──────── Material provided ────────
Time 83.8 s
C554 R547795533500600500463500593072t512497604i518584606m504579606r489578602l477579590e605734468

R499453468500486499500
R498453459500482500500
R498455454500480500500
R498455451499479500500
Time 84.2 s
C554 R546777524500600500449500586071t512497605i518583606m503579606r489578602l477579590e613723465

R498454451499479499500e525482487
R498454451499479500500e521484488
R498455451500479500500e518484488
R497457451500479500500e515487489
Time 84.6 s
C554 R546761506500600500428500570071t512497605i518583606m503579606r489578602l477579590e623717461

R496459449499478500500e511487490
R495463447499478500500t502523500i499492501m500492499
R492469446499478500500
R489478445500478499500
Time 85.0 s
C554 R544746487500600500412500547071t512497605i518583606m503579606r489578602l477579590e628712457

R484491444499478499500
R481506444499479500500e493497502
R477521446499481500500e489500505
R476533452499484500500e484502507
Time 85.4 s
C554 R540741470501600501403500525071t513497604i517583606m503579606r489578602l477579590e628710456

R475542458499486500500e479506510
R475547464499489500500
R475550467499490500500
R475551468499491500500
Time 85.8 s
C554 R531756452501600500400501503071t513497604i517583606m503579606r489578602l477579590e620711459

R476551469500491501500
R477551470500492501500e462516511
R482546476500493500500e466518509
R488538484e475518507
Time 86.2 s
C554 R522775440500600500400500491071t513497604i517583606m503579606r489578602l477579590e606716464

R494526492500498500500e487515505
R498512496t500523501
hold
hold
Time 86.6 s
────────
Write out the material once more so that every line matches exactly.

Time 83.8 s
C554 R547795533500600500463500593072t512497604i518584606m504579606r489578602l477579590e605734468

R499453468500486499500
R498453459500482500500
R498455454500480500500
R498455451499479500500
Time 84.2 s
C554 R546777524500600500449500586071t512497605i518583606m503579606r489578602l477579590e613723465

R498454451499479499500e525482487
R498454451499479500500e521484488
R498455451500479500500e518484488
R497457451500479500500e515487489
Time 84.6 s
C554 R546761506500600500428500570071t512497605i518583606m503579606r489578602l477579590e623717461

R496459449499478500500e511487490
R495463447499478500500t502523500i499492501m500492499
R492469446499478500500
R489478445500478499500
Time 85.0 s
C554 R544746487500600500412500547071t512497605i518583606m503579606r489578602l477579590e628712457

R484491444499478499500
R481506444499479500500e493497502
R477521446499481500500e489500505
R476533452499484500500e484502507
Time 85.4 s
C554 R540741470501600501403500525071t513497604i517583606m503579606r489578602l477579590e628710456

R475542458499486500500e479506510
R475547464499489500500
R475550467499490500500
R475551468499491500500
Time 85.8 s
C554 R531756452501600500400501503071t513497604i517583606m503579606r489578602l477579590e620711459

R476551469500491501500
R477551470500492501500e462516511
R482546476500493500500e466518509
R488538484e475518507
Time 86.2 s
C554 R522775440500600500400500491071t513497604i517583606m503579606r489578602l477579590e606716464

R494526492500498500500e487515505
R498512496t500523501
hold
hold
Time 86.6 s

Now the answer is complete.